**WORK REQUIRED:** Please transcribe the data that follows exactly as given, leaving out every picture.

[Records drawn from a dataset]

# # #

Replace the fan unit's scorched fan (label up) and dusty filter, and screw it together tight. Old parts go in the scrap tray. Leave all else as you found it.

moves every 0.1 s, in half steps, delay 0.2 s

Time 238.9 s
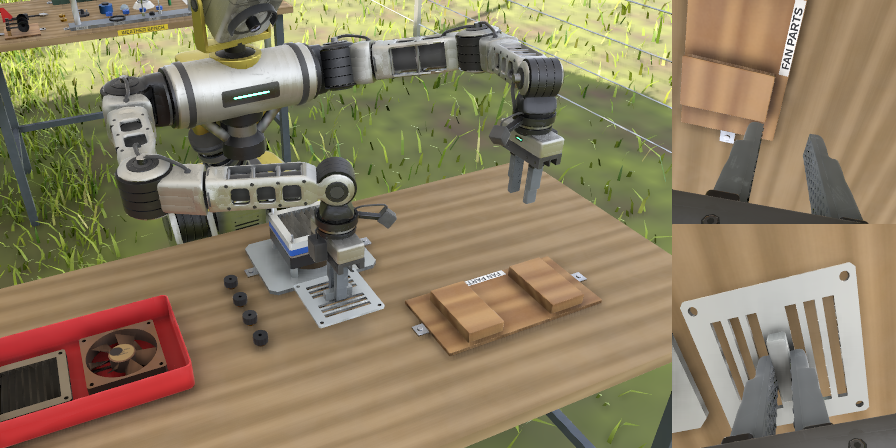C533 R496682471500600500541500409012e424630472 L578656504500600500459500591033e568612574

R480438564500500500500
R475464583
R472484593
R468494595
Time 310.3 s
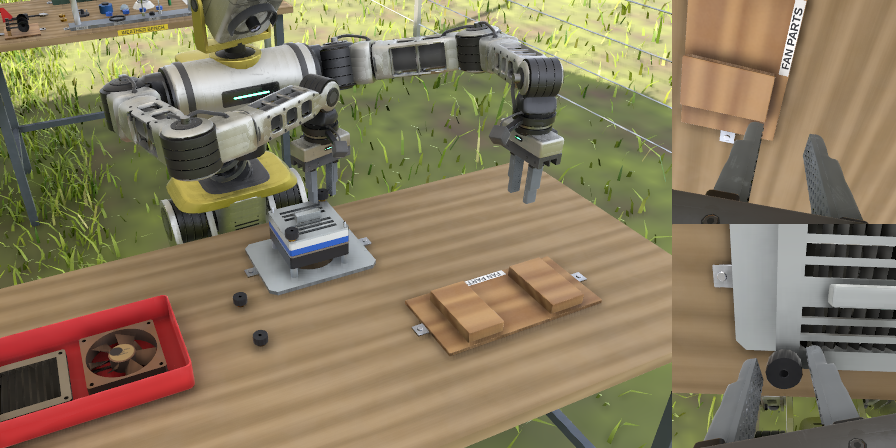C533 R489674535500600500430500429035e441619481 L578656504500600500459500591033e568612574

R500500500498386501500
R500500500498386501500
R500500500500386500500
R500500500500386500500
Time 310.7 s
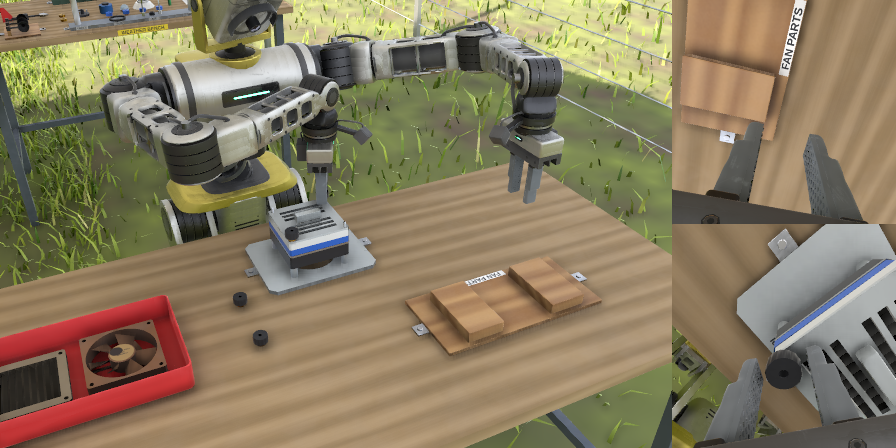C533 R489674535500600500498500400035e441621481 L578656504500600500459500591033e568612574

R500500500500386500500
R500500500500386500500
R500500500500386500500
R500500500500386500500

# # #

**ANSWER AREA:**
Replace the fan unit's scorched fan (label up) and dusty filter, and screw it together tight. Old parts go in the scrap tray. Leave all else as you found it.

moves every 0.1 s, in half steps, delay 0.2 s

Time 238.9 s
C533 R496682471500600500541500409012e424630472 L578656504500600500459500591033e568612574

R480438564500500500500
R475464583
R472484593
R468494595
Time 310.3 s
C533 R489674535500600500430500429035e441619481 L578656504500600500459500591033e568612574

R500500500498386501500
R500500500498386501500
R500500500500386500500
R500500500500386500500
Time 310.7 s
C533 R489674535500600500498500400035e441621481 L578656504500600500459500591033e568612574

R500500500500386500500
R500500500500386500500
R500500500500386500500
R500500500500386500500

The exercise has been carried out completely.